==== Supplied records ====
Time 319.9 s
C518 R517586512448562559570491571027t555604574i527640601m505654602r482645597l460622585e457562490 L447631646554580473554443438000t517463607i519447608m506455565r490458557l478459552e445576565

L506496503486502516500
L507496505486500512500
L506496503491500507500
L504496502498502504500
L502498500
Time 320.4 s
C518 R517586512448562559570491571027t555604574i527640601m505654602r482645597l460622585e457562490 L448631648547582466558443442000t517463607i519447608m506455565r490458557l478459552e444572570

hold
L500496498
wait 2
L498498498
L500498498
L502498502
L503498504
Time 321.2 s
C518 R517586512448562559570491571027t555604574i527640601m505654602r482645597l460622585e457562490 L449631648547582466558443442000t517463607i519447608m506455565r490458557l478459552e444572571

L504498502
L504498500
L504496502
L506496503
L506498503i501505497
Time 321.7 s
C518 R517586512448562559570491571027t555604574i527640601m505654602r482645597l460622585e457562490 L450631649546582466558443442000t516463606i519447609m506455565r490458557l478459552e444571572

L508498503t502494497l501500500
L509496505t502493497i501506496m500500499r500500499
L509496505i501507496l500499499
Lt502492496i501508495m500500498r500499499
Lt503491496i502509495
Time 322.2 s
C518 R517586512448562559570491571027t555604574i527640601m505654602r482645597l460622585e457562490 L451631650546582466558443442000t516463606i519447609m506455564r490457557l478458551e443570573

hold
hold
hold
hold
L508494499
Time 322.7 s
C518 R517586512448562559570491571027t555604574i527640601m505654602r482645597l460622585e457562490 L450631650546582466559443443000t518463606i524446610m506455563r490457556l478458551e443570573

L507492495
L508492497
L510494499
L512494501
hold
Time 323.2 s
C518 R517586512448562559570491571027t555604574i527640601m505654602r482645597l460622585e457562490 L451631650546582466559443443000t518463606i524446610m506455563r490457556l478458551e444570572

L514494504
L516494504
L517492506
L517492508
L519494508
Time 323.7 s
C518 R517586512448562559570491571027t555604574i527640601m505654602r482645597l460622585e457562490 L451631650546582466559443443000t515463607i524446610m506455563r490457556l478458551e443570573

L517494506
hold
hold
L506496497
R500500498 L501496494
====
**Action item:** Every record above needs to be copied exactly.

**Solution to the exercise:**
Time 319.9 s
C518 R517586512448562559570491571027t555604574i527640601m505654602r482645597l460622585e457562490 L447631646554580473554443438000t517463607i519447608m506455565r490458557l478459552e445576565

L506496503486502516500
L507496505486500512500
L506496503491500507500
L504496502498502504500
L502498500
Time 320.4 s
C518 R517586512448562559570491571027t555604574i527640601m505654602r482645597l460622585e457562490 L448631648547582466558443442000t517463607i519447608m506455565r490458557l478459552e444572570

hold
L500496498
wait 2
L498498498
L500498498
L502498502
L503498504
Time 321.2 s
C518 R517586512448562559570491571027t555604574i527640601m505654602r482645597l460622585e457562490 L449631648547582466558443442000t517463607i519447608m506455565r490458557l478459552e444572571

L504498502
L504498500
L504496502
L506496503
L506498503i501505497
Time 321.7 s
C518 R517586512448562559570491571027t555604574i527640601m505654602r482645597l460622585e457562490 L450631649546582466558443442000t516463606i519447609m506455565r490458557l478459552e444571572

L508498503t502494497l501500500
L509496505t502493497i501506496m500500499r500500499
L509496505i501507496l500499499
Lt502492496i501508495m500500498r500499499
Lt503491496i502509495
Time 322.2 s
C518 R517586512448562559570491571027t555604574i527640601m505654602r482645597l460622585e457562490 L451631650546582466558443442000t516463606i519447609m506455564r490457557l478458551e443570573

hold
hold
hold
hold
L508494499
Time 322.7 s
C518 R517586512448562559570491571027t555604574i527640601m505654602r482645597l460622585e457562490 L450631650546582466559443443000t518463606i524446610m506455563r490457556l478458551e443570573

L507492495
L508492497
L510494499
L512494501
hold
Time 323.2 s
C518 R517586512448562559570491571027t555604574i527640601m505654602r482645597l460622585e457562490 L451631650546582466559443443000t518463606i524446610m506455563r490457556l478458551e444570572

L514494504
L516494504
L517492506
L517492508
L519494508
Time 323.7 s
C518 R517586512448562559570491571027t555604574i527640601m505654602r482645597l460622585e457562490 L451631650546582466559443443000t515463607i524446610m506455563r490457556l478458551e443570573

L517494506
hold
hold
L506496497
R500500498 L501496494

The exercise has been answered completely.